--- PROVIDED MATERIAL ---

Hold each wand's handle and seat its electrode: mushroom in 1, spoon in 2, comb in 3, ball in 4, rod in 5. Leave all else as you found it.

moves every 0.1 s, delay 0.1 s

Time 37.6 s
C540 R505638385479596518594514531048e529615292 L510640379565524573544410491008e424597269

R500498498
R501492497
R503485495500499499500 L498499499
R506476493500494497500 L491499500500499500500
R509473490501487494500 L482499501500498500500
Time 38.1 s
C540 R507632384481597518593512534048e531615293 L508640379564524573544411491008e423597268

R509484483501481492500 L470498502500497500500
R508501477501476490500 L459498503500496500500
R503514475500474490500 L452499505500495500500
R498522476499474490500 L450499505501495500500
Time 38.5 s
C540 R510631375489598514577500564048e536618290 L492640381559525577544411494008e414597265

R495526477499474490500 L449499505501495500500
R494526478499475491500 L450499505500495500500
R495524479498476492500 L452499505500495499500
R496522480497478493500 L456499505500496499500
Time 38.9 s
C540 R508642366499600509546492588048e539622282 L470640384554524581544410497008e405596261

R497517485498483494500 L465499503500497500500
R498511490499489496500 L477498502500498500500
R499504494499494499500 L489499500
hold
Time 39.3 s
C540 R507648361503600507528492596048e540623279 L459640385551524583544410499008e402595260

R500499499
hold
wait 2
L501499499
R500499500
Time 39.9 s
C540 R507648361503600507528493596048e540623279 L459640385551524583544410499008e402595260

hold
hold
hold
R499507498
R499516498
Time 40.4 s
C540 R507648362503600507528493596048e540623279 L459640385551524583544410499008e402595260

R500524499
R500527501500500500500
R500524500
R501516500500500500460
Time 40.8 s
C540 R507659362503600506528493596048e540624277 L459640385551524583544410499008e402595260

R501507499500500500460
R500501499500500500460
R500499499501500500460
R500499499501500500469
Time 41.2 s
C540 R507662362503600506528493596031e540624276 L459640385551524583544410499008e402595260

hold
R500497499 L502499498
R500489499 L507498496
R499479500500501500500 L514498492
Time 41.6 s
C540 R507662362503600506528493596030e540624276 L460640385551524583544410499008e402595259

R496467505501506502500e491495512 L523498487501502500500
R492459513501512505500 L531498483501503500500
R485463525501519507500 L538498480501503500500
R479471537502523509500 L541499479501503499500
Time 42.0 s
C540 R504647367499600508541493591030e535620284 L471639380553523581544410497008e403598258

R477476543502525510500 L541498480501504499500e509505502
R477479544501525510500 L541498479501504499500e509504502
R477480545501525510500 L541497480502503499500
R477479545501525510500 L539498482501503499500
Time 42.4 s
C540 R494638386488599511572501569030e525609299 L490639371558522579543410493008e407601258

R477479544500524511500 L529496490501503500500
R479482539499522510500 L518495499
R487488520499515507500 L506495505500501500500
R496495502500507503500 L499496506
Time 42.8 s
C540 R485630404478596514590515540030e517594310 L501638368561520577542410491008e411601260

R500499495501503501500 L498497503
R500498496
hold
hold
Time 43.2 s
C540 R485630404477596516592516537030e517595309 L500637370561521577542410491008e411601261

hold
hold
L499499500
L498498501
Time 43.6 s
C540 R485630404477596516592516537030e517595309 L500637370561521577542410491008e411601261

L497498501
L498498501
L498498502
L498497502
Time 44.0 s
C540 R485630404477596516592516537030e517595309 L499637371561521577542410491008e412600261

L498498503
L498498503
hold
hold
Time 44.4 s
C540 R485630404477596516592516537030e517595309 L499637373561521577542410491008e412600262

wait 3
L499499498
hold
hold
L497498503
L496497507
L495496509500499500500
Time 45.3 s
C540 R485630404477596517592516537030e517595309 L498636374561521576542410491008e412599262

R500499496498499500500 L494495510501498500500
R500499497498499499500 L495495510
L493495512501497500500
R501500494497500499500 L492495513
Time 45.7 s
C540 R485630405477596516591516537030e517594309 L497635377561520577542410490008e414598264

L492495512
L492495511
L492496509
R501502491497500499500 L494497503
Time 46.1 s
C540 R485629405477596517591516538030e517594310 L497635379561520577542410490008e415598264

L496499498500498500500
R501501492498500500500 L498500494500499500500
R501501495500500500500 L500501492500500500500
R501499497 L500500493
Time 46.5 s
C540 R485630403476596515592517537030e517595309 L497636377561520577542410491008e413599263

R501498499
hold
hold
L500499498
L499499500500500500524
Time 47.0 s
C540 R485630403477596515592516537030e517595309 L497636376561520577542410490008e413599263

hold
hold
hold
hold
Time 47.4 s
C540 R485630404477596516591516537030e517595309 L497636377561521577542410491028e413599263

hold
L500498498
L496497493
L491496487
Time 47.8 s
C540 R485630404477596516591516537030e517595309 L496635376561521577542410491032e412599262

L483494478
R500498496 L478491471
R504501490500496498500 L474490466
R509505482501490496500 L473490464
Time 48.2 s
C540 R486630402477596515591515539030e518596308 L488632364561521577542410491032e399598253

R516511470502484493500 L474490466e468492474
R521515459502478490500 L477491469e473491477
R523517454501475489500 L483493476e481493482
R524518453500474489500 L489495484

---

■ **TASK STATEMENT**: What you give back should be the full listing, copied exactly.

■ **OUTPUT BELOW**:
Hold each wand's handle and seat its electrode: mushroom in 1, spoon in 2, comb in 3, ball in 4, rod in 5. Leave all else as you found it.

moves every 0.1 s, delay 0.1 s

Time 37.6 s
C540 R505638385479596518594514531048e529615292 L510640379565524573544410491008e424597269

R500498498
R501492497
R503485495500499499500 L498499499
R506476493500494497500 L491499500500499500500
R509473490501487494500 L482499501500498500500
Time 38.1 s
C540 R507632384481597518593512534048e531615293 L508640379564524573544411491008e423597268

R509484483501481492500 L470498502500497500500
R508501477501476490500 L459498503500496500500
R503514475500474490500 L452499505500495500500
R498522476499474490500 L450499505501495500500
Time 38.5 s
C540 R510631375489598514577500564048e536618290 L492640381559525577544411494008e414597265

R495526477499474490500 L449499505501495500500
R494526478499475491500 L450499505500495500500
R495524479498476492500 L452499505500495499500
R496522480497478493500 L456499505500496499500
Time 38.9 s
C540 R508642366499600509546492588048e539622282 L470640384554524581544410497008e405596261

R497517485498483494500 L465499503500497500500
R498511490499489496500 L477498502500498500500
R499504494499494499500 L489499500
hold
Time 39.3 s
C540 R507648361503600507528492596048e540623279 L459640385551524583544410499008e402595260

R500499499
hold
wait 2
L501499499
R500499500
Time 39.9 s
C540 R507648361503600507528493596048e540623279 L459640385551524583544410499008e402595260

hold
hold
hold
R499507498
R499516498
Time 40.4 s
C540 R507648362503600507528493596048e540623279 L459640385551524583544410499008e402595260

R500524499
R500527501500500500500
R500524500
R501516500500500500460
Time 40.8 s
C540 R507659362503600506528493596048e540624277 L459640385551524583544410499008e402595260

R501507499500500500460
R500501499500500500460
R500499499501500500460
R500499499501500500469
Time 41.2 s
C540 R507662362503600506528493596031e540624276 L459640385551524583544410499008e402595260

hold
R500497499 L502499498
R500489499 L507498496
R499479500500501500500 L514498492
Time 41.6 s
C540 R507662362503600506528493596030e540624276 L460640385551524583544410499008e402595259

R496467505501506502500e491495512 L523498487501502500500
R492459513501512505500 L531498483501503500500
R485463525501519507500 L538498480501503500500
R479471537502523509500 L541499479501503499500
Time 42.0 s
C540 R504647367499600508541493591030e535620284 L471639380553523581544410497008e403598258

R477476543502525510500 L541498480501504499500e509505502
R477479544501525510500 L541498479501504499500e509504502
R477480545501525510500 L541497480502503499500
R477479545501525510500 L539498482501503499500
Time 42.4 s
C540 R494638386488599511572501569030e525609299 L490639371558522579543410493008e407601258

R477479544500524511500 L529496490501503500500
R479482539499522510500 L518495499
R487488520499515507500 L506495505500501500500
R496495502500507503500 L499496506
Time 42.8 s
C540 R485630404478596514590515540030e517594310 L501638368561520577542410491008e411601260

R500499495501503501500 L498497503
R500498496
hold
hold
Time 43.2 s
C540 R485630404477596516592516537030e517595309 L500637370561521577542410491008e411601261

hold
hold
L499499500
L498498501
Time 43.6 s
C540 R485630404477596516592516537030e517595309 L500637370561521577542410491008e411601261

L497498501
L498498501
L498498502
L498497502
Time 44.0 s
C540 R485630404477596516592516537030e517595309 L499637371561521577542410491008e412600261

L498498503
L498498503
hold
hold
Time 44.4 s
C540 R485630404477596516592516537030e517595309 L499637373561521577542410491008e412600262

wait 3
L499499498
hold
hold
L497498503
L496497507
L495496509500499500500
Time 45.3 s
C540 R485630404477596517592516537030e517595309 L498636374561521576542410491008e412599262

R500499496498499500500 L494495510501498500500
R500499497498499499500 L495495510
L493495512501497500500
R501500494497500499500 L492495513
Time 45.7 s
C540 R485630405477596516591516537030e517594309 L497635377561520577542410490008e414598264

L492495512
L492495511
L492496509
R501502491497500499500 L494497503
Time 46.1 s
C540 R485629405477596517591516538030e517594310 L497635379561520577542410490008e415598264

L496499498500498500500
R501501492498500500500 L498500494500499500500
R501501495500500500500 L500501492500500500500
R501499497 L500500493
Time 46.5 s
C540 R485630403476596515592517537030e517595309 L497636377561520577542410491008e413599263

R501498499
hold
hold
L500499498
L499499500500500500524
Time 47.0 s
C540 R485630403477596515592516537030e517595309 L497636376561520577542410490008e413599263

hold
hold
hold
hold
Time 47.4 s
C540 R485630404477596516591516537030e517595309 L497636377561521577542410491028e413599263

hold
L500498498
L496497493
L491496487
Time 47.8 s
C540 R485630404477596516591516537030e517595309 L496635376561521577542410491032e412599262

L483494478
R500498496 L478491471
R504501490500496498500 L474490466
R509505482501490496500 L473490464
Time 48.2 s
C540 R486630402477596515591515539030e518596308 L488632364561521577542410491032e399598253

R516511470502484493500 L474490466e468492474
R521515459502478490500 L477491469e473491477
R523517454501475489500 L483493476e481493482
R524518453500474489500 L489495484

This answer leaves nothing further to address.